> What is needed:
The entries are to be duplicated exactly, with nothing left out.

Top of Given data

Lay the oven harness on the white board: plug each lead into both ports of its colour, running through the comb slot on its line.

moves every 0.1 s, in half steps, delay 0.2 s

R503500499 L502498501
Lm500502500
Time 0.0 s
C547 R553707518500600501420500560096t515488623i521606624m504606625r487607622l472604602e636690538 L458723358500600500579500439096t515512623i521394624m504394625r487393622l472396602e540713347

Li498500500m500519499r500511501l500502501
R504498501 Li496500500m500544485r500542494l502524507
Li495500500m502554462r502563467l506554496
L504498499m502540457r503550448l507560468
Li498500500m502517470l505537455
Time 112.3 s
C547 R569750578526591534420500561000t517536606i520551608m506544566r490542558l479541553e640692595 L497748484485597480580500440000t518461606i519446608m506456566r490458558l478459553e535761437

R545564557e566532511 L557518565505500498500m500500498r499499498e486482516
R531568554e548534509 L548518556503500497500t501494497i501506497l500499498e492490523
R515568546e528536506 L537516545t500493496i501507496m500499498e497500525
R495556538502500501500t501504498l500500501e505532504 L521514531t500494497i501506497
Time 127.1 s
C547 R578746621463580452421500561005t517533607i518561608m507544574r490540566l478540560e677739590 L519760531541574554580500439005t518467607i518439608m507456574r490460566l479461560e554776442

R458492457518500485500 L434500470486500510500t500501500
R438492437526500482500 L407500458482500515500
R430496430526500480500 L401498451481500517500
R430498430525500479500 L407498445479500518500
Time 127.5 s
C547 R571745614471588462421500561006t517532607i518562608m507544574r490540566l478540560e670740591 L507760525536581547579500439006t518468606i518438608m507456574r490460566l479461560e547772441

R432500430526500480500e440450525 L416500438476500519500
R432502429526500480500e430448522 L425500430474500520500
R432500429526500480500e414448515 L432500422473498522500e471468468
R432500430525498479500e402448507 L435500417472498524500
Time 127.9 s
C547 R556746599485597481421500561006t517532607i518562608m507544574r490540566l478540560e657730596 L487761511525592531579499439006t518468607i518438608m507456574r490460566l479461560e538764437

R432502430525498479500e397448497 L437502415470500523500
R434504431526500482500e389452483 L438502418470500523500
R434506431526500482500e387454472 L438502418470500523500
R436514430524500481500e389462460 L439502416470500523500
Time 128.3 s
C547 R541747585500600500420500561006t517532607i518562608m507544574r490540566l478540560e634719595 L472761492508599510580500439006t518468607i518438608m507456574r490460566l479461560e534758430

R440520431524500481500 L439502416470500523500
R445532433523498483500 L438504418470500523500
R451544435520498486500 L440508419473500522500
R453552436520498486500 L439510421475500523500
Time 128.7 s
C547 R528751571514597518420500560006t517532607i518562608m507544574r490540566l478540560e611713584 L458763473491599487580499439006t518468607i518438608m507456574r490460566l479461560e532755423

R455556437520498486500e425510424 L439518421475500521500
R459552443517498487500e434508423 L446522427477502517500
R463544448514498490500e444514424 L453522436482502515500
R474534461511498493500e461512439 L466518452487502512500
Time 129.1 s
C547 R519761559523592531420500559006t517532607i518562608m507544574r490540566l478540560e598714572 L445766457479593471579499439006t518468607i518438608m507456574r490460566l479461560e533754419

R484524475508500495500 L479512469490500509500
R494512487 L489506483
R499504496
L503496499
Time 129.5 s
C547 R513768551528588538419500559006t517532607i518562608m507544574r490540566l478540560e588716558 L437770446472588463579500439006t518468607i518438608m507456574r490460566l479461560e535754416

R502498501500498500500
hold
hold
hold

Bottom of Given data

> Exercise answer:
Lay the oven harness on the white board: plug each lead into both ports of its colour, running through the comb slot on its line.

moves every 0.1 s, in half steps, delay 0.2 s

R503500499 L502498501
Lm500502500
Time 0.0 s
C547 R553707518500600501420500560096t515488623i521606624m504606625r487607622l472604602e636690538 L458723358500600500579500439096t515512623i521394624m504394625r487393622l472396602e540713347

Li498500500m500519499r500511501l500502501
R504498501 Li496500500m500544485r500542494l502524507
Li495500500m502554462r502563467l506554496
L504498499m502540457r503550448l507560468
Li498500500m502517470l505537455
Time 112.3 s
C547 R569750578526591534420500561000t517536606i520551608m506544566r490542558l479541553e640692595 L497748484485597480580500440000t518461606i519446608m506456566r490458558l478459553e535761437

R545564557e566532511 L557518565505500498500m500500498r499499498e486482516
R531568554e548534509 L548518556503500497500t501494497i501506497l500499498e492490523
R515568546e528536506 L537516545t500493496i501507496m500499498e497500525
R495556538502500501500t501504498l500500501e505532504 L521514531t500494497i501506497
Time 127.1 s
C547 R578746621463580452421500561005t517533607i518561608m507544574r490540566l478540560e677739590 L519760531541574554580500439005t518467607i518439608m507456574r490460566l479461560e554776442

R458492457518500485500 L434500470486500510500t500501500
R438492437526500482500 L407500458482500515500
R430496430526500480500 L401498451481500517500
R430498430525500479500 L407498445479500518500
Time 127.5 s
C547 R571745614471588462421500561006t517532607i518562608m507544574r490540566l478540560e670740591 L507760525536581547579500439006t518468606i518438608m507456574r490460566l479461560e547772441

R432500430526500480500e440450525 L416500438476500519500
R432502429526500480500e430448522 L425500430474500520500
R432500429526500480500e414448515 L432500422473498522500e471468468
R432500430525498479500e402448507 L435500417472498524500
Time 127.9 s
C547 R556746599485597481421500561006t517532607i518562608m507544574r490540566l478540560e657730596 L487761511525592531579499439006t518468607i518438608m507456574r490460566l479461560e538764437

R432502430525498479500e397448497 L437502415470500523500
R434504431526500482500e389452483 L438502418470500523500
R434506431526500482500e387454472 L438502418470500523500
R436514430524500481500e389462460 L439502416470500523500
Time 128.3 s
C547 R541747585500600500420500561006t517532607i518562608m507544574r490540566l478540560e634719595 L472761492508599510580500439006t518468607i518438608m507456574r490460566l479461560e534758430

R440520431524500481500 L439502416470500523500
R445532433523498483500 L438504418470500523500
R451544435520498486500 L440508419473500522500
R453552436520498486500 L439510421475500523500
Time 128.7 s
C547 R528751571514597518420500560006t517532607i518562608m507544574r490540566l478540560e611713584 L458763473491599487580499439006t518468607i518438608m507456574r490460566l479461560e532755423

R455556437520498486500e425510424 L439518421475500521500
R459552443517498487500e434508423 L446522427477502517500
R463544448514498490500e444514424 L453522436482502515500
R474534461511498493500e461512439 L466518452487502512500
Time 129.1 s
C547 R519761559523592531420500559006t517532607i518562608m507544574r490540566l478540560e598714572 L445766457479593471579499439006t518468607i518438608m507456574r490460566l479461560e533754419

R484524475508500495500 L479512469490500509500
R494512487 L489506483
R499504496
L503496499
Time 129.5 s
C547 R513768551528588538419500559006t517532607i518562608m507544574r490540566l478540560e588716558 L437770446472588463579500439006t518468607i518438608m507456574r490460566l479461560e535754416

R502498501500498500500
hold
hold
hold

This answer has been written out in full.